XGRID_PROCESSOR_SPEED=2400
XGRID_AGENT_NAME=localhost
XGRID_PROCESSOR_COUNT=1


We run /bin/echo with an argument:


sudo xgrid -h localhost -p pw -job run \
/bin/echo "Hello echo world"



Hello echo world


Now, to do serious work, you'll want to copy over a directory that has goodies in it. For starters here is a text file in /temp on my Desktop:


sudo xgrid -h localhost -p pw -job run \
-in /Users/te/Desktop/temp \
/bin/cat /temp/text.txt



Hello world!


And, without further ado, here is a Python script:


sudo xgrid -h localhost -p pw \
-job run /usr/bin/python /temp/script.py \
-in /Users/te/Desktop/temp



Hello world from Python!


Change that last to be a submit request:


sudo xgrid -h localhost -p pw \
-job submit /usr/bin/python /temp/script.py \
-in /Users/te/Desktop/temp



{
jobIdentifier = 26;
}



sudo xgrid -h localhost -p pw -job attributes -id 26



{
jobAttributes = {
activeCPUPower = 0;
applicationIdentifier = "com.apple.xgrid.cli";
dateNow = "2009-11-05 13:09:15 -0500";
dateStarted = "2009-11-05 13:09:04 -0500";
dateStopped = "2009-11-05 13:09:04 -0500";
dateSubmitted = "2009-11-05 13:09:04 -0500";
jobStatus = Finished;
name = "/usr/bin/python";
percentDone = 100;
taskCount = 1;
undoneTaskCount = 0;
};
}



sudo xgrid -h localhost -p pw -job specification -id 26


Actually, this output is too long to post! It starts like:


{
jobSpecification = {
applicationIdentifier = "com.apple.xgrid.cli";
inputFiles = {
".DS_Store" = {
fileData = <00000001 42756431 00001000 00000800 00001000 00000025 00000000 00000000 00000000 00000000 00000000 00000800 00000800 00000000 00000000 00000000 00000000 00000002 00000000 00000000 00000001 00001000 00000000 00000000 00000000 00000000 00000000
...


There are instructions in Drew McCormack's tutorial for using the result from this specification thingie to build a plist file that can be used for batch jobs that execute multiple commands. But that's hardly necessary if we can run a Python script.

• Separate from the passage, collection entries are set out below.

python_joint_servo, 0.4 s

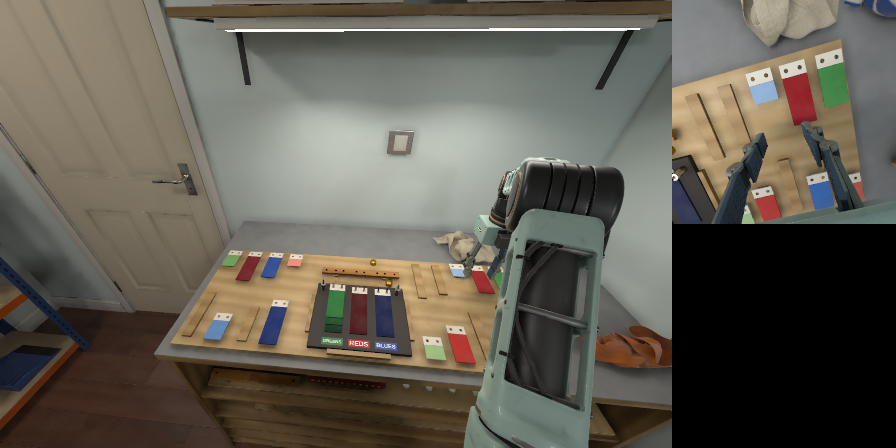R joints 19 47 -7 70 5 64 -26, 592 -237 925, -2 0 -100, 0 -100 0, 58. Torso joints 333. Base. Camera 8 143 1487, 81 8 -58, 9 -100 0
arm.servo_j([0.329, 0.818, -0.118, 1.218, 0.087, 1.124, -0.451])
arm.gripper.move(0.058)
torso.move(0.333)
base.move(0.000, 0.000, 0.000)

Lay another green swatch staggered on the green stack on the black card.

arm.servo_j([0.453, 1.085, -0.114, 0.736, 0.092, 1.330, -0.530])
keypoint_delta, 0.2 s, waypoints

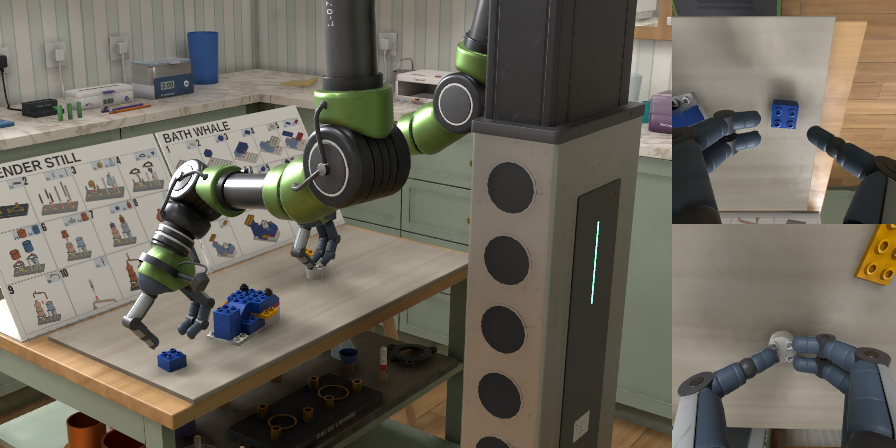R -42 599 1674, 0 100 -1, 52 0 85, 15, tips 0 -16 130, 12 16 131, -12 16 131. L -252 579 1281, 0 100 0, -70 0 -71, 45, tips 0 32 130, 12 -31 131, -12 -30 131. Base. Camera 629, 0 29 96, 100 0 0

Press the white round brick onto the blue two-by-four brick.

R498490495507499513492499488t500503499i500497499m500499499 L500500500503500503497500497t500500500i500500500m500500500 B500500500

Just remember to check your permissions! I've read that we execute our code in /tmp as user nobody. I'm not sure of that because I couldn't get /bin/ls to work in xgrid. So make sure any user can run the application you want to run (say BLAST, that's our next goal).

One more thing, let's see whether we can get an executable to move from the Client to the Agent and run. Compile this (and test it):


// gcc -o test test.m -framework Foundation -fobjc-gc-only
// ./test
#import <Foundation/Foundation.h>

int main (int argc, const char * argv[]) {
NSLog(@"Hello, Cocoa world!");
return 0;
}


Now do:


sudo xgrid -h localhost -p pw \
-job run ./temp/test \
-in /Users/te/Desktop/temp


minus the log stuff, the output is:


Hello, Cocoa world!


I'd call that a pretty good morning!

[UPDATE: sudo is only needed for the xgridctl command, not for xgrid. My bad.